Contextual factors beyond the remit of NCAs such as financial constraints, workforce shortages or lack of QI skills may inhibit local QI, but NCA strategies can help overcome these barriers. For example, the data collection burden might be reduced by rationalising datasets to focus more on metrics best suited for local QI; we found that process indicators were more commonly used for QI than outcome metrics. Timely and accessible NCA feedback can facilitate improvement but also needs to be disseminated within hospitals to clinical teams delivering care (Gould et al. 2018); financial incentives can help overcome barriers to collaboration between clinicians and managers. Supporting clinical leads to analyse their data and select improvement strategies may help local teams who are unsure how to deliver change (Sykes et al. 2020).

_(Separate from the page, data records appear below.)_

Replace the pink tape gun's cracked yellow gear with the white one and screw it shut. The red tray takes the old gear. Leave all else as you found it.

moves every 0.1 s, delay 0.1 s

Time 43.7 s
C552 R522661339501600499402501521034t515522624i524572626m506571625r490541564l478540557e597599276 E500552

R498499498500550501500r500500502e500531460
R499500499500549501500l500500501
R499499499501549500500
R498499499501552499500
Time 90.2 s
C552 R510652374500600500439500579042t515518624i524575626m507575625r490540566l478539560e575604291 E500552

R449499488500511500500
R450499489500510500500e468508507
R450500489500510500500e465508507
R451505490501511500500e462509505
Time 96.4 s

There are several limitations to this review. By only examining the perioperative setting in the UK, we are unable to comment on measurement systems in other contexts, and it is possible that QI activity might be greater in other specialities or condition-specific audits. We found the majority of QI reports by hand-searching the literature and therefore some reports may have been missed. Further reports may have been published after the searches were made (ending December 2019). Some QI projects may have been reported locally, orally or via social media and would not have been found by our strategy. Furthermore, this review did not look for local improvement per se but for public reporting of local QI. We must therefore interpret this review as a minimum estimate of QI activity. However, if more such evidence does exist, it is unlikely to have much reach beyond local contexts. We deliberately excluded national audits which had only released a single report, as although these can and do trigger improvement, they could not have supported the continuous data-driven local QI we were searching for. As discussed above, there is a strong suggestion of publication bias due to under-reporting of QI projects in general and specifically those which did not achieve ‘positive’ results. This bias limits analysis of QI projects’ number, characteristics, impact or learning. Only 12% of QI reports were published in a format appropriate for quality assessment, reflecting the unstructured nature of this literature. Some feedback provided by NCAs to local teams was confidential, hampering our ability to comment on it in this review. Finally, NCAs clearly can and do have impact beyond local continuous QI (for example to support QA or to provide baseline data for research), and local QI can occur without NCA data; the number of QI projects which we found to be publicly reported may not correlate with the wider impact of these NCAs.

Conclusions

This review provides evidence of missed opportunities for local QI using NCA data in the UK perioperative setting. The two NCAs which were associated with the vast majority of QI reports provided valid and timely feedback, supported collaboration between hospitals and actively sought out local case studies. There was a high likelihood of reporting bias towards projects which achieved a positive impact.

To improve this situation, we would recommend the following strategies. First, NCAs should ensure they measure process metrics amenable to QI. Second, they should deliver feedback in a timely and accessible manner, aimed at teams rather than individuals. Third, feedback should be linked to localised action plans and possibly financial incentives. Fourth, local QI projects and evaluations thereof should be prospectively recorded in accessible registries in order to better share learning from projects achieving both ‘positive’ and ‘negative’ impacts. The interaction between NCA practices with local contexts remains a question for future research, as does the most effective method(s) for promoting collaboration within and between hospitals.